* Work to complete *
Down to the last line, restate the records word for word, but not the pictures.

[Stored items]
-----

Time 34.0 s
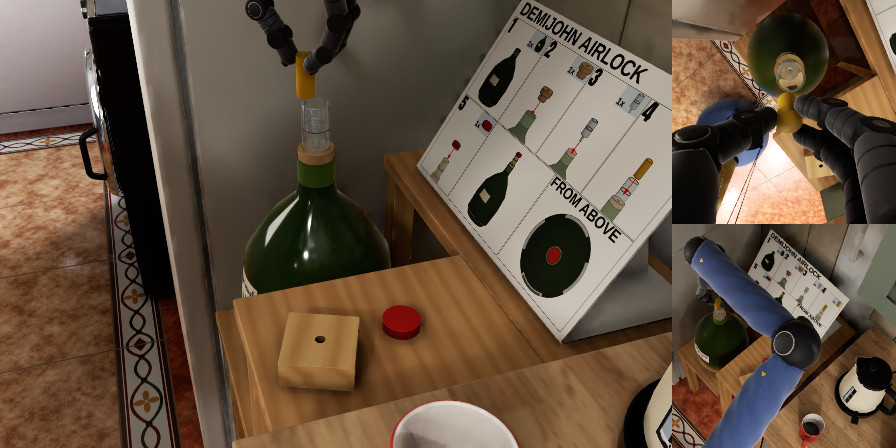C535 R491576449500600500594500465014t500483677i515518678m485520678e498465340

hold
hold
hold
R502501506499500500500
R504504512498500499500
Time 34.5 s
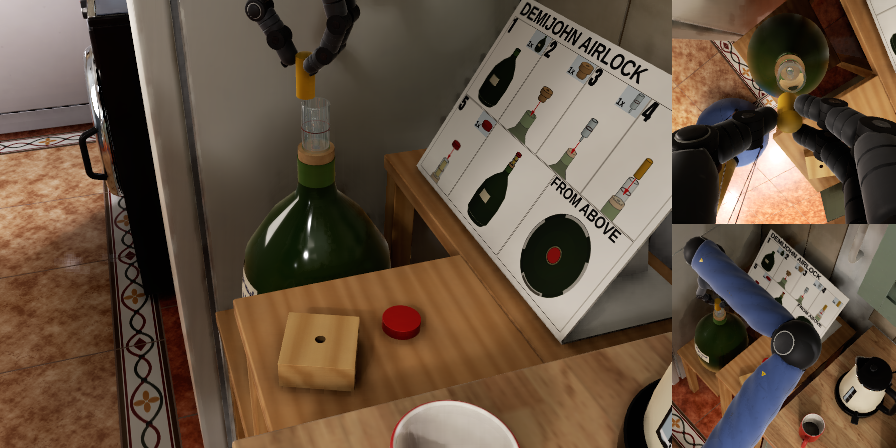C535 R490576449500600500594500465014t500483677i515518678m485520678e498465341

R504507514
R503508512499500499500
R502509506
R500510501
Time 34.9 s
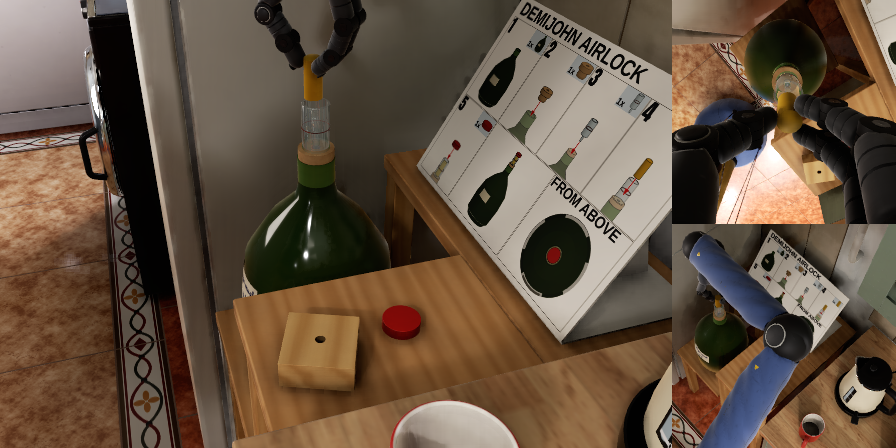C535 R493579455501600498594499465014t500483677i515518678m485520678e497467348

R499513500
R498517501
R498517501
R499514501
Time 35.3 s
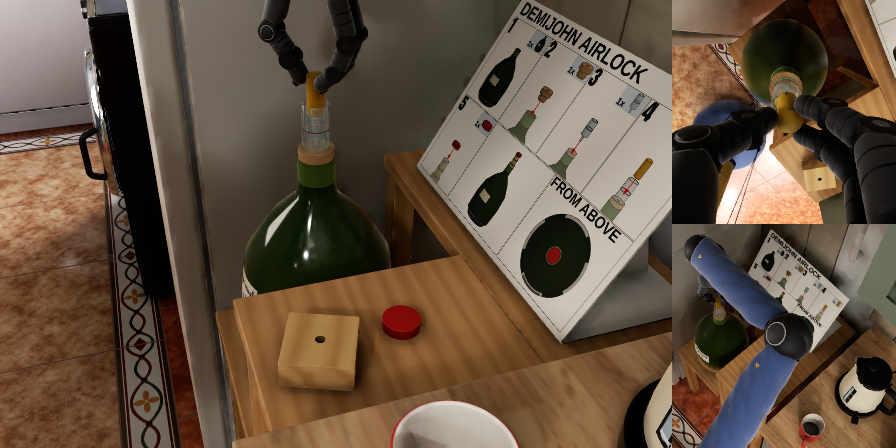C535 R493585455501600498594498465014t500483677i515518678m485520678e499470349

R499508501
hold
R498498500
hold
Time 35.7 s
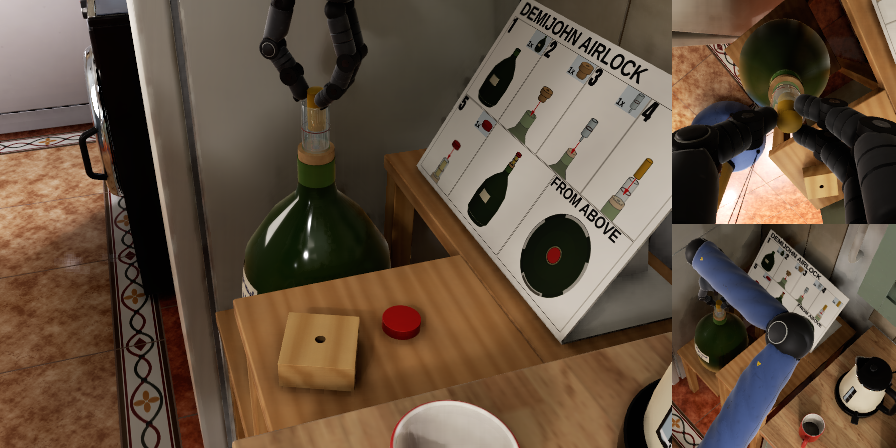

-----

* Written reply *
Time 34.0 s
C535 R491576449500600500594500465014t500483677i515518678m485520678e498465340

hold
hold
hold
R502501506499500500500
R504504512498500499500
Time 34.5 s
C535 R490576449500600500594500465014t500483677i515518678m485520678e498465341

R504507514
R503508512499500499500
R502509506
R500510501
Time 34.9 s
C535 R493579455501600498594499465014t500483677i515518678m485520678e497467348

R499513500
R498517501
R498517501
R499514501
Time 35.3 s
C535 R493585455501600498594498465014t500483677i515518678m485520678e499470349

R499508501
hold
R498498500
hold
Time 35.7 s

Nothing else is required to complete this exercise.